WHAT ABOUT ITS DRIVERS? 

In its second quarter (for 2023) results published on 01 August 2023, Uber Technologies Inc posted an operating profit of R5,9 billion ($326 million), and the free cash flow of R20,8 billion ($1,4 billion). 

Uber attributed this growth in earnings across the board to a “cost discipline” among other factors. The South African Federation of Trade Unions (SAFTU) notes the shortcoming in this explanation, of not accounting for the input costs of the drivers, the real producers of value for Uber Technologies. These profits are raked on the back of these unaccounted capital and operating costs carried by drivers. 

This accounting method does not surprise us, however. It emerges out of the business model that Uber and other e-Hailing companies have adopted. It affirms what we posited in our previous statement, that Uber and e-hailing companies do not take liabilities for the input costs of drivers. 
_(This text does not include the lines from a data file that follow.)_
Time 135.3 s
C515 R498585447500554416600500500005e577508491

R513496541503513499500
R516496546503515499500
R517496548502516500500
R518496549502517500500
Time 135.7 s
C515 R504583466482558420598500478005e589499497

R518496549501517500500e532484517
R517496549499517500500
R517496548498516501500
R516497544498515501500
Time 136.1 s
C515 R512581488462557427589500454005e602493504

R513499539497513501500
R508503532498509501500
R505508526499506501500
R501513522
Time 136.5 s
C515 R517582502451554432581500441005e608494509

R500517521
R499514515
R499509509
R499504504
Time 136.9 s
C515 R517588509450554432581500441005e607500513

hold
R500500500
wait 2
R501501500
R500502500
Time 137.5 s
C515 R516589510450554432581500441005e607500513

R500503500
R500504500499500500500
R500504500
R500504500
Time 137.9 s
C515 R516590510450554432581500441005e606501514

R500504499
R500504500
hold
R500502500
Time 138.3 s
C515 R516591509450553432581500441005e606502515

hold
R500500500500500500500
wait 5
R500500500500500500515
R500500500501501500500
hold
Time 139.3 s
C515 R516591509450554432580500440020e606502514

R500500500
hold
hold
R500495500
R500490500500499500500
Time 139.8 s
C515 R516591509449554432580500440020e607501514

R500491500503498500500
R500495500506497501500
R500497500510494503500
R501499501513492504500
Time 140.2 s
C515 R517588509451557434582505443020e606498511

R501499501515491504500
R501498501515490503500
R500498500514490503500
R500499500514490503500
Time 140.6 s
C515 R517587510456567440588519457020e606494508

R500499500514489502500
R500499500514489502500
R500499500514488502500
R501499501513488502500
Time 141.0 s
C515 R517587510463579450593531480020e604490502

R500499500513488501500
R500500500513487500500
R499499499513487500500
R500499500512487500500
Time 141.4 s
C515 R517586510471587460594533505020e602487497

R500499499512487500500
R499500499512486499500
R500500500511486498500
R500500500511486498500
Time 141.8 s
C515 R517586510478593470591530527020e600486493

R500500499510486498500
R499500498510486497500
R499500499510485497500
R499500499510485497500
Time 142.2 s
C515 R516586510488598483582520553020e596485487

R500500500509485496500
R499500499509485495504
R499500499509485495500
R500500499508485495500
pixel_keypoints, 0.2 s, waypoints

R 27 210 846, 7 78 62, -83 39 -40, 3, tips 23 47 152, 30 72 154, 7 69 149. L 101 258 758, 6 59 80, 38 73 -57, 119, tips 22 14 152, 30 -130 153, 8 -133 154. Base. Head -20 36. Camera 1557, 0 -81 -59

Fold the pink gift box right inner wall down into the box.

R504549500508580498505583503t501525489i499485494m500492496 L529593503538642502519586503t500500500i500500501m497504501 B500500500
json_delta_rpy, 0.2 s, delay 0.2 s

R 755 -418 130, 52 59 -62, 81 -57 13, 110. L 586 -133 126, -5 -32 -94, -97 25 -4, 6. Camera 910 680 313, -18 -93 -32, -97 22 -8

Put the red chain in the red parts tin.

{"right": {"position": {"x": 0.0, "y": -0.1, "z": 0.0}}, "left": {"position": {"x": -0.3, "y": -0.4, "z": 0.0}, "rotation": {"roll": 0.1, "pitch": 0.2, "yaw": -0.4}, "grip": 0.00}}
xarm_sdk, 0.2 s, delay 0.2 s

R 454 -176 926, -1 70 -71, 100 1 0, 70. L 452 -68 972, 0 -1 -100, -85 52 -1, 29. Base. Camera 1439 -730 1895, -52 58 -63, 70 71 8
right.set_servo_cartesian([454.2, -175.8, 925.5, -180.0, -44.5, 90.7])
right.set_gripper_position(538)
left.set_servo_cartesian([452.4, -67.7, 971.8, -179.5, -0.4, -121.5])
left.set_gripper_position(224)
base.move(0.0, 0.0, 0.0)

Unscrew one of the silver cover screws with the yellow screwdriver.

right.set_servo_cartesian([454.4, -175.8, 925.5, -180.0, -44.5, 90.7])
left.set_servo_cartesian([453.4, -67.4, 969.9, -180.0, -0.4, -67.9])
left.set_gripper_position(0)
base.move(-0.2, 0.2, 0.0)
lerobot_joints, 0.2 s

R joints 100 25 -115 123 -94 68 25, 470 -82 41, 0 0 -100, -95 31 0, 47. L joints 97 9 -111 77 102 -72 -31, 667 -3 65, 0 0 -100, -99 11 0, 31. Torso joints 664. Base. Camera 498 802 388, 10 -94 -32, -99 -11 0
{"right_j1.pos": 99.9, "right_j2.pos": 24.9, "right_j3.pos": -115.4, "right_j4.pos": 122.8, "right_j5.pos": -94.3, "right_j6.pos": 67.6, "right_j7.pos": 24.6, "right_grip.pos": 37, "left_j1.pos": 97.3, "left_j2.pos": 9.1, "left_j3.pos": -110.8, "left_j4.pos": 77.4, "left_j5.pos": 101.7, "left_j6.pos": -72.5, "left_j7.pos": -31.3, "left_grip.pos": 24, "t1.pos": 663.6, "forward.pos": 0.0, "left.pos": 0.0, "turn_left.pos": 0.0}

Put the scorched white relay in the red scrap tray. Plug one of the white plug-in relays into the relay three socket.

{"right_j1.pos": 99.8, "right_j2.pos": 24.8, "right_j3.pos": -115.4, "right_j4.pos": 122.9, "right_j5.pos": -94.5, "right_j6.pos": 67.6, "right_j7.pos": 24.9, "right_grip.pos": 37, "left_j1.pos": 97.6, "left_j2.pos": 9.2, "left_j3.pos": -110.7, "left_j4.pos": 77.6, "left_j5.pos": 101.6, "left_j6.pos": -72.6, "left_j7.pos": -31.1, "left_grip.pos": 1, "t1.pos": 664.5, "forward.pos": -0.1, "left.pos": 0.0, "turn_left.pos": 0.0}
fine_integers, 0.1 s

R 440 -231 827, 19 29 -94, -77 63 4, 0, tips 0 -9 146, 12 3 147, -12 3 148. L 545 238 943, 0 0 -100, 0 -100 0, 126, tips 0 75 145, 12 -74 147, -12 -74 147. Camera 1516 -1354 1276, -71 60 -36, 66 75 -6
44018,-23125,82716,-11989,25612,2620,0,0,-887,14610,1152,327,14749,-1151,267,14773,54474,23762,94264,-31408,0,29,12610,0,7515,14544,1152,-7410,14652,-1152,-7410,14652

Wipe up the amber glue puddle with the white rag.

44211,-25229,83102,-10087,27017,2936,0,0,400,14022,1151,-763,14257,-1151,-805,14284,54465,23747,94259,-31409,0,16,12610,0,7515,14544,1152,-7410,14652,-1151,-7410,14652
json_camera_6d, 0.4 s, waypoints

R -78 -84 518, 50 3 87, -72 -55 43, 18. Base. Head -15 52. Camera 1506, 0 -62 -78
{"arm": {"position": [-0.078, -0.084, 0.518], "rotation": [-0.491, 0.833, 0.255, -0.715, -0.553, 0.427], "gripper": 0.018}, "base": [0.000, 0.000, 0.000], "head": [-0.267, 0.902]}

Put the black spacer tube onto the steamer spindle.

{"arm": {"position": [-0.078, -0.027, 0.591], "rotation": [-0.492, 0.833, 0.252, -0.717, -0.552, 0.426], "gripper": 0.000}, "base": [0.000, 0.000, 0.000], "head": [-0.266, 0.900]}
The main streams of income flows from freight, delivery, and mobility. These streams of income are provided by the drivers who bring their own cars or scooters, rented or owned. The rising cost of car instalment due to rising interest rates globally, the costs of car maintenance, fuel costs and toll fees, are part of the capital and operating expenditures that are carried by the drivers, not Uber, due to this business model. The implication of this analysis is that Uber Technologies Inc does not factor these capital and operating costs. This is the basis for our argument, that they are raking profits at the expense of the drivers. 

e-Hailing drivers, including Uber drivers, who are recruited and organising under SAFTU currently, have testified that they take peanuts home. This is the main reason they wake up too early in the morning and knock off too late in the night. This lengthening of the working day, which may appear at face value to be voluntary, is in actual fact an objective condition created by the little earnings from the rides, which are diminished by the service fees that went into making this profit. Uber servicing fees amounts to 25% of every trip. 

SAFTU is calling on Uber Technologies to factor in the capital and operating costs of the drivers in its accounting, and factor them in determining tariff structure for rides on mobility, freight, and delivery. 

The best and viable way to do this is to: 

  • • Immediately reduce the commission fee taken by Uber to increase the earning potential of the drivers, and 
  • • recognise the drivers as employees and establish a collective bargaining with the trade unions representing these driving workers to decide on tariff structures that are centered on factoring in the capital and operating costs of the drivers.